Anyway....Work it, Taylor Stone (not your real name)!!! Work it! I'm kind of glad to see the lack of tatoos (or at least showing). I hate the way ink looks on skin.
send us some pics of your son-in-law's sister.
it's about time this site showed some skin.
1:18, I doubt if she's interested in getting a college degree at all.
You don't have to agree with her morals but you have no idea whatsoever whether or not she is serious about earning a degree.

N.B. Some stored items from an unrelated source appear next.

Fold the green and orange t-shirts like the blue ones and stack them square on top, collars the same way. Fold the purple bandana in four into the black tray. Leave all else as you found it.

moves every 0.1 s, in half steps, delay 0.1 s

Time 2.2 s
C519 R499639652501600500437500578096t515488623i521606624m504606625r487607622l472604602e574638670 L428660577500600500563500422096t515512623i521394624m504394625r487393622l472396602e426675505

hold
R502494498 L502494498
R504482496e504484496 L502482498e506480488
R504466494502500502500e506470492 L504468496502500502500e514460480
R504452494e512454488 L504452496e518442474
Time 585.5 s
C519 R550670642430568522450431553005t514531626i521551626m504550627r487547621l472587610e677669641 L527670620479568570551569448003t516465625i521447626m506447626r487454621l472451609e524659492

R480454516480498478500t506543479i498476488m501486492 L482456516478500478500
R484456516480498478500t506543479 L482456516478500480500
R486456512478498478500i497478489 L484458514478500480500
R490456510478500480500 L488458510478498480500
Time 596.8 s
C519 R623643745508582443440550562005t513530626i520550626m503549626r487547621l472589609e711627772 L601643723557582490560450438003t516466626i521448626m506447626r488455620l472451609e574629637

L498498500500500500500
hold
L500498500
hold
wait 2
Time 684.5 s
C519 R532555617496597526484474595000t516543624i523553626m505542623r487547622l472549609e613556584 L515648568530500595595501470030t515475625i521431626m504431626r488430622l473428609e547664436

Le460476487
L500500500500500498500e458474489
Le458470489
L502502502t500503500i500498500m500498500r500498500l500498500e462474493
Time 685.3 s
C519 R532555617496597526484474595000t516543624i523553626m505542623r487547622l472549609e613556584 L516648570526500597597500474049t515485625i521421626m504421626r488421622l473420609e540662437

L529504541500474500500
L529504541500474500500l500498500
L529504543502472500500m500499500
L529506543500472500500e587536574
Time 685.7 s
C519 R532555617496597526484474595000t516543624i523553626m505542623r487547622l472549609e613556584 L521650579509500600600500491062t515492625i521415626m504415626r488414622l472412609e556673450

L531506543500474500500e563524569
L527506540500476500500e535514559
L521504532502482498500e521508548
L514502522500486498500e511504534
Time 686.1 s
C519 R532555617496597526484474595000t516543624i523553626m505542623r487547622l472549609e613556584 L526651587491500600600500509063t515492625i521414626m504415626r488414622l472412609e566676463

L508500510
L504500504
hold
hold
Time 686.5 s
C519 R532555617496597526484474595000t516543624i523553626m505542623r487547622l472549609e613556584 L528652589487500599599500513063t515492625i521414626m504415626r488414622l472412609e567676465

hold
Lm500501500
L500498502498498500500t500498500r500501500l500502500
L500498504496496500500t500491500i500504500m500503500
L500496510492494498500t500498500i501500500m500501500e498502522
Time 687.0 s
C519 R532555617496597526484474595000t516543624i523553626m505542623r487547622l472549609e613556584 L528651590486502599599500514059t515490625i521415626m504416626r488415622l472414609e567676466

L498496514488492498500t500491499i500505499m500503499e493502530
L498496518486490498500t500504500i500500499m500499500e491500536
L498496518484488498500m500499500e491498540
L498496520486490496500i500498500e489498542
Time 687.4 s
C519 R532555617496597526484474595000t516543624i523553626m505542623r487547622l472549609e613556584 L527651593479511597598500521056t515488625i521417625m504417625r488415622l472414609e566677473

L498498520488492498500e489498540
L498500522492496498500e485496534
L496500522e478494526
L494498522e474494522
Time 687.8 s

I just glad she isn't my child.
Imagine how proud her mother must be right now! And her father, wow, daddies little girl has certainly grown up! Disgraceful!
More cowbell, baby! More COWBELL!!!
To Paul Mitchell: The website says it was last updated on 9/30/10 so her name on the roster doesn't really mean much other than that she was a cheerleader last September.
Yes, I understand that, but this is NOT Ole Miss, if there was a scandal here, State would fix it and NOT name a building after her.
This is no where near the photo's in Victoria Secrets GO DOGS
Draffen the "daddies little girl's" go to TSUN while independent young women perfectly capable of making adult level decisions for themselves attend MSU.
8:15, the fact that she's leaving school before the semester is out to do an MTV/VH1 "reality" show, and speaks openly of her "Playboy career" indicates strongly to me that she has no interest in pursuing undergraduate studies.
But by all means, if she wants fool around on brainless "reality" television, and skirt along on the fringes of the pornography industry, what the hell - it's a free country. But why people are celebrated for that is beyond me.
M-O-N-E-Y. She seems smart enough to get a degree.
i have better pics of her if you need more to post
Got them. Just don't see a way I could post them in this forum.
If Ole Miss is "The School up North," wouldn't that make State "The School Below Us?" Considering the nature of the discussion, this can be interpreted many different ways. Heh.
No, the school below Ole Miss is Holmes Community College.
Holy crap, there is a school BELOW Ole Miss? I guess that would have to be Vandy?
Holmes doubles as a satellite campus for TSUN.